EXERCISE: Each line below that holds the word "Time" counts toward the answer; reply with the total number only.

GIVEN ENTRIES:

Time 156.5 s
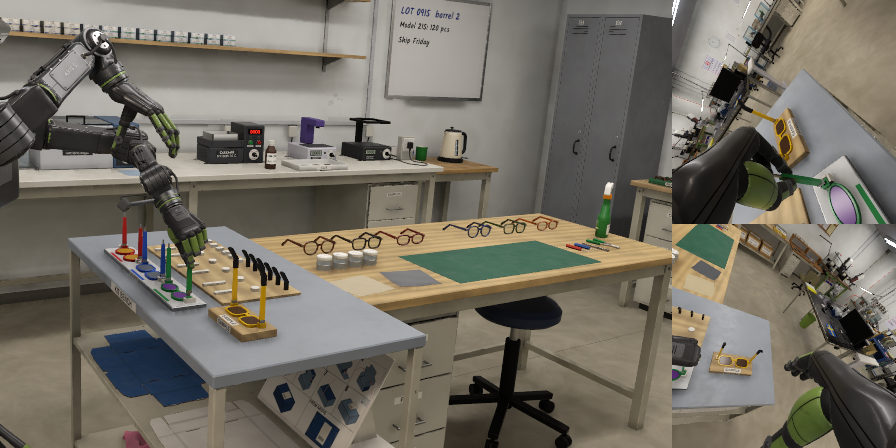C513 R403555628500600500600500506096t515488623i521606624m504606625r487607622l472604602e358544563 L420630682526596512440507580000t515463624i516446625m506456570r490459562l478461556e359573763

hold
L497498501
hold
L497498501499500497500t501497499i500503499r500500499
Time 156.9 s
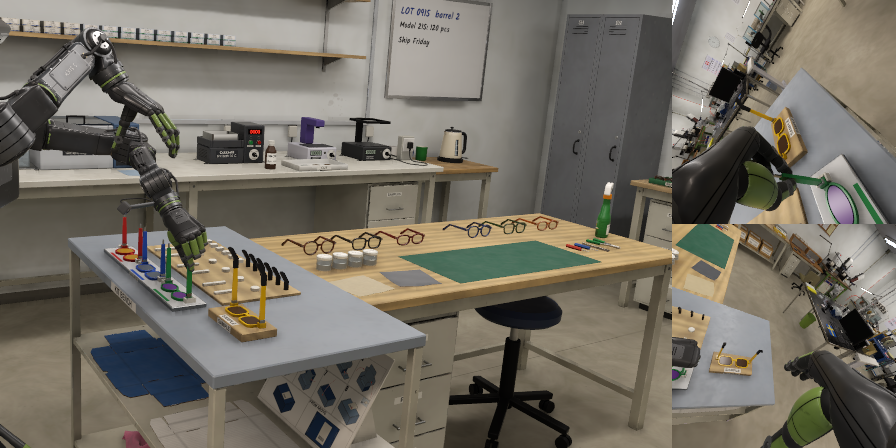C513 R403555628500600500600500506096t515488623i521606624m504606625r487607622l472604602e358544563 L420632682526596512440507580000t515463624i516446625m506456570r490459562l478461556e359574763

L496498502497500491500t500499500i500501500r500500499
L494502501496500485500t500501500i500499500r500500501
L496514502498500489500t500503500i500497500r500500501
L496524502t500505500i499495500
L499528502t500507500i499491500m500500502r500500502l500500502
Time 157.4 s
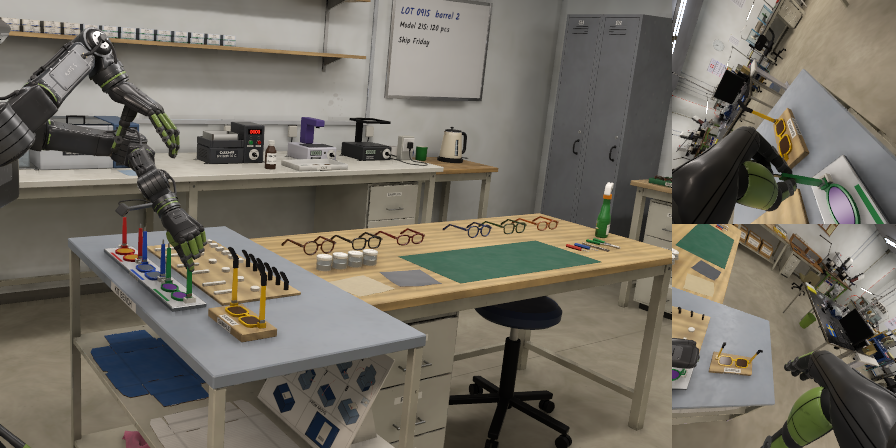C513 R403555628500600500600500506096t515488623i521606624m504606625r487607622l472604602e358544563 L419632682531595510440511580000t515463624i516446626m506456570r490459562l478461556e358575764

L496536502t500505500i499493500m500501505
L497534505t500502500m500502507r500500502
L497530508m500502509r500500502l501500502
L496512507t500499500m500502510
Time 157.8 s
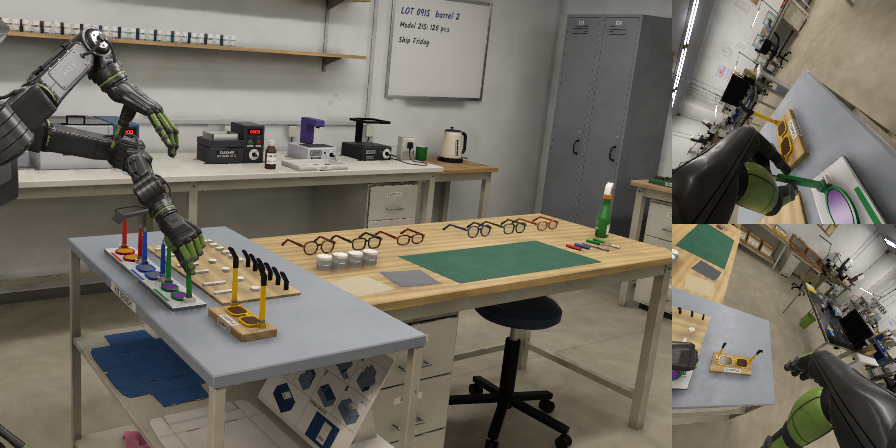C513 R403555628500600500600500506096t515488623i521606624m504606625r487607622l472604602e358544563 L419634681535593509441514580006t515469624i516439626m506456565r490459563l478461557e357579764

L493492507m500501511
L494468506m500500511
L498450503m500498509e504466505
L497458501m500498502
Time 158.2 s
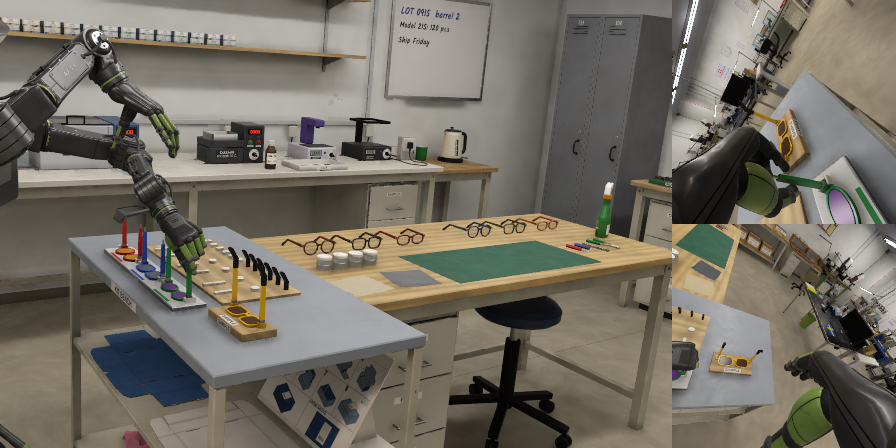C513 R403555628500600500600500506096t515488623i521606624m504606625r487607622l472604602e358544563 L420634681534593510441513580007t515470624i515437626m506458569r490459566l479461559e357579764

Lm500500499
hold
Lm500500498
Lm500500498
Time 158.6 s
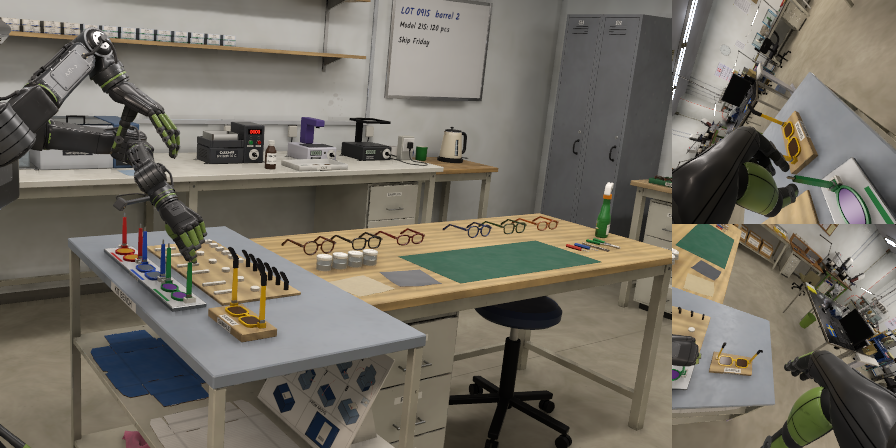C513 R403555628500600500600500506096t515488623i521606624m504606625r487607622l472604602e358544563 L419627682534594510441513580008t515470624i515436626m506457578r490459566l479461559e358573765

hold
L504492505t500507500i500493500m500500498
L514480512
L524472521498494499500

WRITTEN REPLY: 6